There are other good ways to get information about nursing homes-- the most important is to visit and ask for a tour and talk to residents.
By WILLIAM K. ALCORN
VINDICATOR HEALTH WRITER
YOUNGSTOWN -- Local nursing home officials maintain they aren't afraid of scrutiny by the public or governmental agencies, but say a new government program to provide information about nursing homes to consumers is subjective and can be misleading.
The results of a study, done by the Centers for Medicare & amp; Medicaid Services, an agency of the U.S. Department of Health & amp; Human Services, was published this week in six states that are part of a pilot program to help consumers compare nursing homes. Ohio is one of the states.
Based on data provided by nursing homes, the study involves nine categories of nursing home care.
The three categories released this week were the percentage of residents in local nursing homes with pressure (bed) sores; the percentage of residents who need more help with daily activities (eating, dressing, etc.); and the percentage of long-term stay residents with pain. The report also includes the state average in those categories.
The CMS survey results are "very poorly explained and I feel only give a very small piece of the information needed when choosing a nursing home," said Joe Cilone, administrator of Caprice Health Care Center, 9184 Market St.
Cilone said the percentage of residents with pressure ulcers is based on data "which does not account for the healing of pressure ulcers.
"Caprice Health Care Center specializes in wound care and takes a very high percentage of the residents from the hospital for wound care. In these cases, the high percentage reflects the facility's admission profile and not the quality of pressure ulcer treatment," he said.
Regarding the issue of residents who need more help with daily living activities, Cilone said Caprice accepts a high number of patients near or at the end of life. This causes the high percentage in this category, he said.

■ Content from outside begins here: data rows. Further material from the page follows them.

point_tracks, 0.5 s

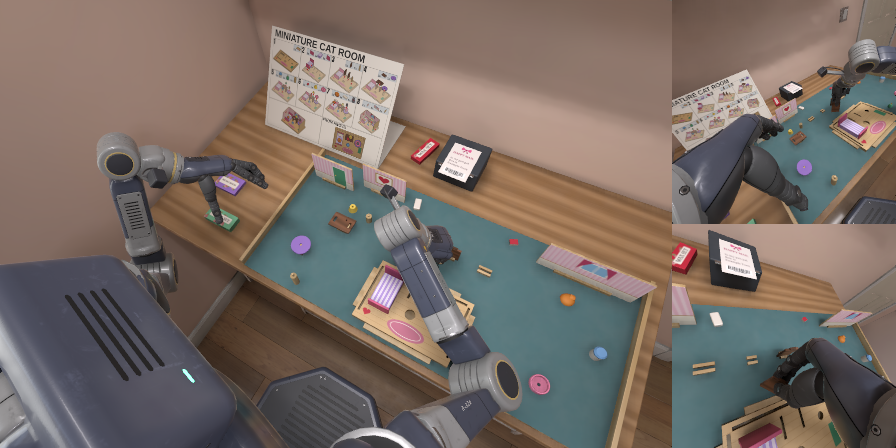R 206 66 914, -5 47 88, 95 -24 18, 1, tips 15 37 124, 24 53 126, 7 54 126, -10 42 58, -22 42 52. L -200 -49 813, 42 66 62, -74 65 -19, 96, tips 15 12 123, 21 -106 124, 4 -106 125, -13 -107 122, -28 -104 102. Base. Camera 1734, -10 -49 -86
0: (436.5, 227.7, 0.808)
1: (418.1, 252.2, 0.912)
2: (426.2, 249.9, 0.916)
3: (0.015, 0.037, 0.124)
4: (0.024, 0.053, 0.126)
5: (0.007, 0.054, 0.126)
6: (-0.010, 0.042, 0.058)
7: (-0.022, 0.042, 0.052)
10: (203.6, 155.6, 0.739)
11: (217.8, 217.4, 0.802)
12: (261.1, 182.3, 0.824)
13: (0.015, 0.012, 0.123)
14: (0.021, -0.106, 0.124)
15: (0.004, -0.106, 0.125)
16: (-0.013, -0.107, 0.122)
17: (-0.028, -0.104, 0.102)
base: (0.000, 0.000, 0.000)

The CMS measures "do not accurately reflect the care provided but the type of residents admitted to the facility," Cilone said.
The thing the nursing home industry is trying to suggest to people is that the CMS survey results need to be further developed because of the subjectivity involved, said Don Kacmar, executive director of Shepherd of the Valley, with facilities in Boardman and Niles.

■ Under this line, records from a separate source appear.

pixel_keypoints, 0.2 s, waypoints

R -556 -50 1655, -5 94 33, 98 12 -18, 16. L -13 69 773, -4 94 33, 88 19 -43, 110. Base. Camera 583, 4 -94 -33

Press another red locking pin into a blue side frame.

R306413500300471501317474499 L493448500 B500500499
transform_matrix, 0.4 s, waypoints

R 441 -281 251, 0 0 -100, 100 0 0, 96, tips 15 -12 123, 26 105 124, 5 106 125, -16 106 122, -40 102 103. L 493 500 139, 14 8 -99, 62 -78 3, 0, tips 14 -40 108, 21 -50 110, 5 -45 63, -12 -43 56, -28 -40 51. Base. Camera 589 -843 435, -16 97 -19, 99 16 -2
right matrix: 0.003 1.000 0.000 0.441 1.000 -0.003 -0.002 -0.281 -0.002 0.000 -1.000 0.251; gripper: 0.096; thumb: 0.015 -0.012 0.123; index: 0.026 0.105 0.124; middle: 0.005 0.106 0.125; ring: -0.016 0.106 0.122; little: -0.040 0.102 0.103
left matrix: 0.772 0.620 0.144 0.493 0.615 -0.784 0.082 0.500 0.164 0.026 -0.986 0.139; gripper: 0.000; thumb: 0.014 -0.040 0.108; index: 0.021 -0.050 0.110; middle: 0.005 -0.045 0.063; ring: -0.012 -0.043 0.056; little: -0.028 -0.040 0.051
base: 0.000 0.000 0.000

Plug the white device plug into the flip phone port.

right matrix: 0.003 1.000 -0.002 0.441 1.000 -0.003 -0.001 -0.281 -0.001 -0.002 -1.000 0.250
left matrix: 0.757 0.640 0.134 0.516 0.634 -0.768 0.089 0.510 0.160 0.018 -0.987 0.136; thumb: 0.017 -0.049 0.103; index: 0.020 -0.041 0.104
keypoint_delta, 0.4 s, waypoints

Kacmar said there are other good ways to get information about nursing homes. The most important is to visit and ask for a tour and talk to residents, he said.

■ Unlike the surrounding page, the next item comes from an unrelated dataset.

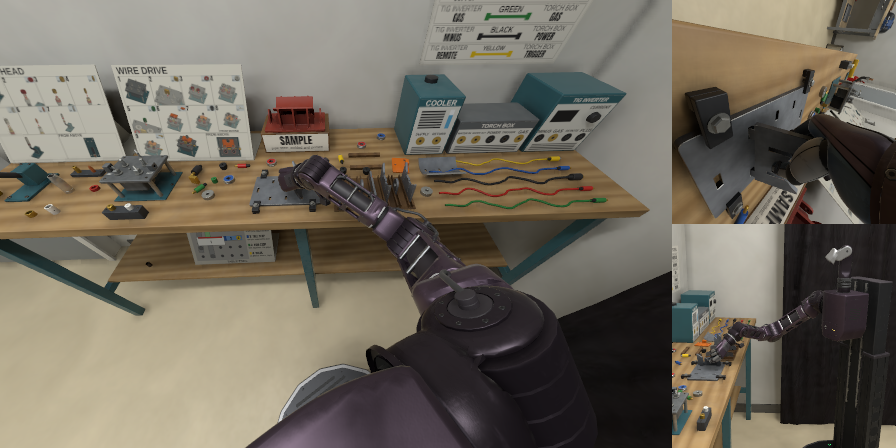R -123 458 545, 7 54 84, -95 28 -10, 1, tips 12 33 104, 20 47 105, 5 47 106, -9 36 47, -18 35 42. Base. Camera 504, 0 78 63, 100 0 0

Also, the Association of Ohio Philanthropic Homes and Housing and Services for the Aging has a Web Site -- www.aopha.org -- with a link to a consumer guide put out by the Ohio Department of Aging, that provides more in-depth information than the CMS survey, he said.
AOPHA is an association of nonprofit, primarily religious sponsored, nursing homes, assisted living, continuing care retirement community and adult community service providers.
Kacmar said the CMS survey is based on information submitted periodically by nursing homes to state agencies. It is basically subjective: Pain, example, can range from minor aches to the pain suffered by a patient dying from cancer. A facility may do a really good job of documenting and then get penalized for it with a higher percentage in certain areas, he said.
Nursing homes "are not afraid of being examined nor do we object to being compared. Next to nuclear power, we're the most regulated industry in country," Kacmar said. But it needs to be done fairly, consistently and accurately, he said.
"We urge people to go to other sources, and most especially to visit nursing homes. Ask for a tour and talk to residents," he said.